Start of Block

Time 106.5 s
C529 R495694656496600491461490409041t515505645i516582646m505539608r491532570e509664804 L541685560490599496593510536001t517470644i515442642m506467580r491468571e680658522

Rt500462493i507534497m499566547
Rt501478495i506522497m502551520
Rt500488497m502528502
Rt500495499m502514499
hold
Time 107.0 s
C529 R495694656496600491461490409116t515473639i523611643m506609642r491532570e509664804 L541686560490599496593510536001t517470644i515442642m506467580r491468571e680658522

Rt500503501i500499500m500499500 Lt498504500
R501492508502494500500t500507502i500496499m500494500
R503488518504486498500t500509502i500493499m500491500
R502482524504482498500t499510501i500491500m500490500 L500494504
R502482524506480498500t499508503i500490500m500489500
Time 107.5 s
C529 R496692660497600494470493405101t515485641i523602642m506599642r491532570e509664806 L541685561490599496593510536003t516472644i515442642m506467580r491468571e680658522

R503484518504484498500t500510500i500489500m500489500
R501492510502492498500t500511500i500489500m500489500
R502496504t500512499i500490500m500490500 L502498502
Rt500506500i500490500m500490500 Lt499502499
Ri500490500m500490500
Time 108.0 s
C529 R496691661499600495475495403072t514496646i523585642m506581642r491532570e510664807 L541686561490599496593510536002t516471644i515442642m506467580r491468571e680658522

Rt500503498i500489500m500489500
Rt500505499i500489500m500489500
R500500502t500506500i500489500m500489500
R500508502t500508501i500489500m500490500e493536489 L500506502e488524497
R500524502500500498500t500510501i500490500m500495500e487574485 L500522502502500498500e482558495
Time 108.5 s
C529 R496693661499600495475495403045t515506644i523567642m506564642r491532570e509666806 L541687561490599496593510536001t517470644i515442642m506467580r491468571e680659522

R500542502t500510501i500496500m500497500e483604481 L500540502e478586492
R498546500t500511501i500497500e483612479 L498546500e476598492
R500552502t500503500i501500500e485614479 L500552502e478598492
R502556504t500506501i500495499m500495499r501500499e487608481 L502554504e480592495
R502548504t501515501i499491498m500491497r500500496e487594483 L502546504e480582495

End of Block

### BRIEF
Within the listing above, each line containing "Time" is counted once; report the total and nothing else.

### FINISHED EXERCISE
5